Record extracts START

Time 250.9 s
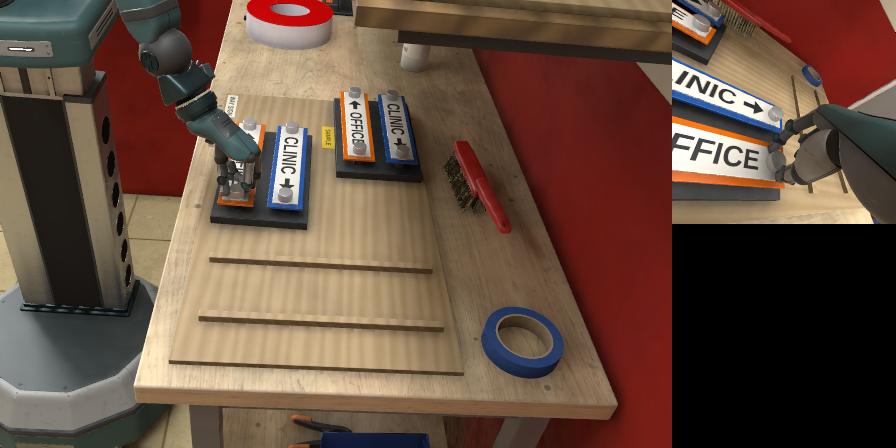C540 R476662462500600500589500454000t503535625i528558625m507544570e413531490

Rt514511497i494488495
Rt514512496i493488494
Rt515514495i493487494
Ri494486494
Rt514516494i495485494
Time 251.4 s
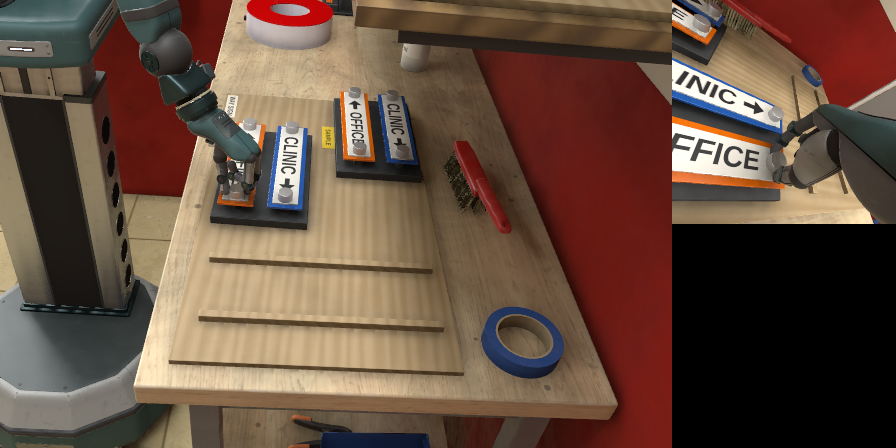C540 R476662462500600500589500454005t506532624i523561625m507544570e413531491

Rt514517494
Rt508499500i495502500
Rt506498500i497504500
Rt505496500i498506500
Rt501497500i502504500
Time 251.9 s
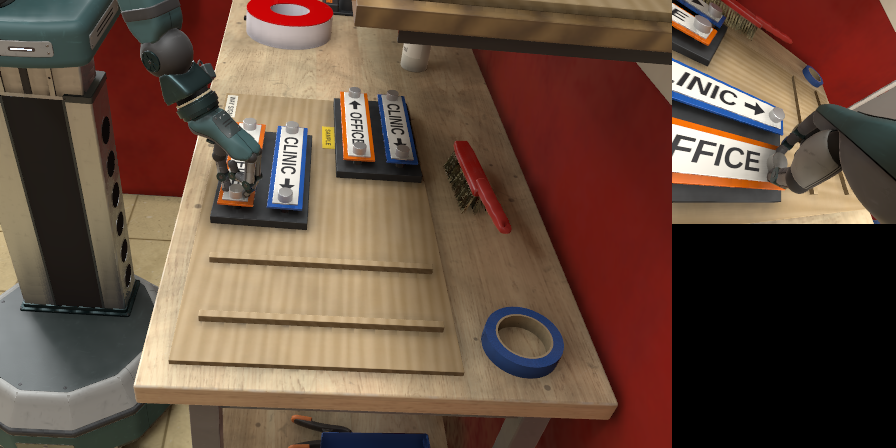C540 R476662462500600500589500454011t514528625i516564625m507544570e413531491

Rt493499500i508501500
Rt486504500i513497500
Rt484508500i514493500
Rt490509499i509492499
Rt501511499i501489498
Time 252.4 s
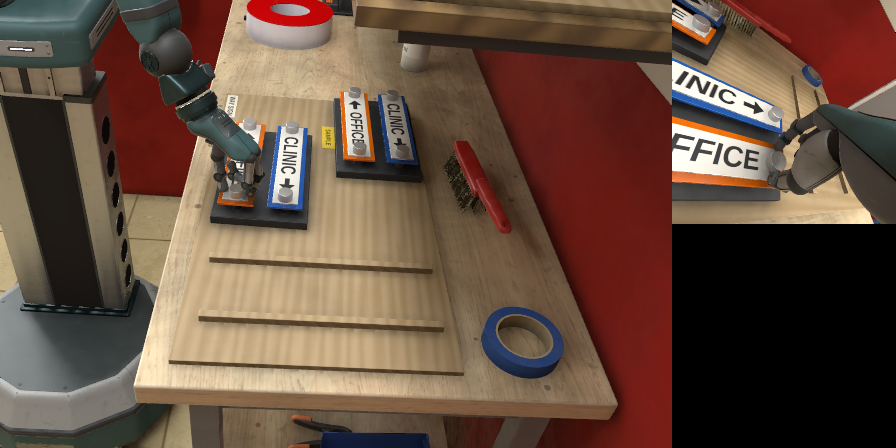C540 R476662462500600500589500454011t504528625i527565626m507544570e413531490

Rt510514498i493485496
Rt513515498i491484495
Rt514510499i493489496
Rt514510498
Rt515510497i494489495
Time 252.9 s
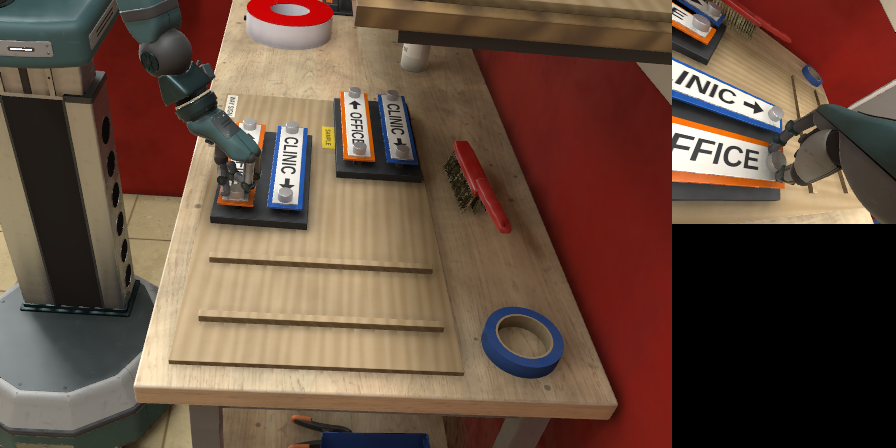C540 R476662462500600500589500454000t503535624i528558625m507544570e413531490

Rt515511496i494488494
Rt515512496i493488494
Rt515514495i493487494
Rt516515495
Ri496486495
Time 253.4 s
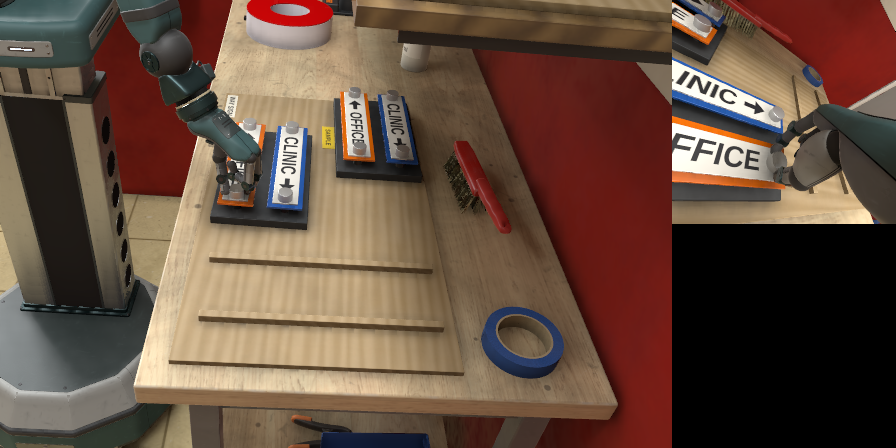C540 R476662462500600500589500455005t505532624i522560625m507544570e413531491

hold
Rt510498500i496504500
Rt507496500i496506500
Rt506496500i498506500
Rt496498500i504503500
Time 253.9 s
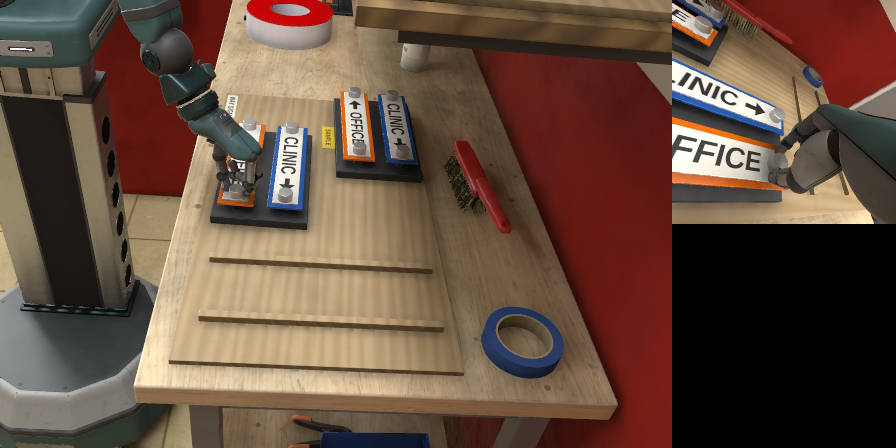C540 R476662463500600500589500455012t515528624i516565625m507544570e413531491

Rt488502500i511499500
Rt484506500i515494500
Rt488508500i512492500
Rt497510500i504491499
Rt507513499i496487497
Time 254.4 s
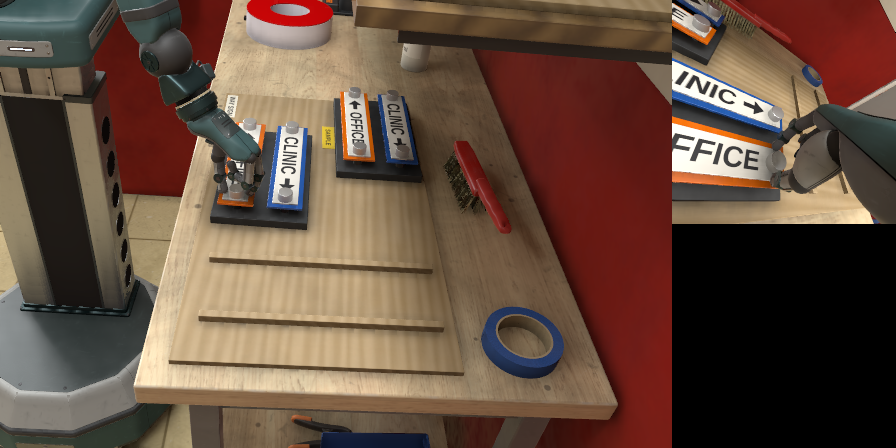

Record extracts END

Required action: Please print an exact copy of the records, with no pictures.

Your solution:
Time 250.9 s
C540 R476662462500600500589500454000t503535625i528558625m507544570e413531490

Rt514511497i494488495
Rt514512496i493488494
Rt515514495i493487494
Ri494486494
Rt514516494i495485494
Time 251.4 s
C540 R476662462500600500589500454005t506532624i523561625m507544570e413531491

Rt514517494
Rt508499500i495502500
Rt506498500i497504500
Rt505496500i498506500
Rt501497500i502504500
Time 251.9 s
C540 R476662462500600500589500454011t514528625i516564625m507544570e413531491

Rt493499500i508501500
Rt486504500i513497500
Rt484508500i514493500
Rt490509499i509492499
Rt501511499i501489498
Time 252.4 s
C540 R476662462500600500589500454011t504528625i527565626m507544570e413531490

Rt510514498i493485496
Rt513515498i491484495
Rt514510499i493489496
Rt514510498
Rt515510497i494489495
Time 252.9 s
C540 R476662462500600500589500454000t503535624i528558625m507544570e413531490

Rt515511496i494488494
Rt515512496i493488494
Rt515514495i493487494
Rt516515495
Ri496486495
Time 253.4 s
C540 R476662462500600500589500455005t505532624i522560625m507544570e413531491

hold
Rt510498500i496504500
Rt507496500i496506500
Rt506496500i498506500
Rt496498500i504503500
Time 253.9 s
C540 R476662463500600500589500455012t515528624i516565625m507544570e413531491

Rt488502500i511499500
Rt484506500i515494500
Rt488508500i512492500
Rt497510500i504491499
Rt507513499i496487497
Time 254.4 s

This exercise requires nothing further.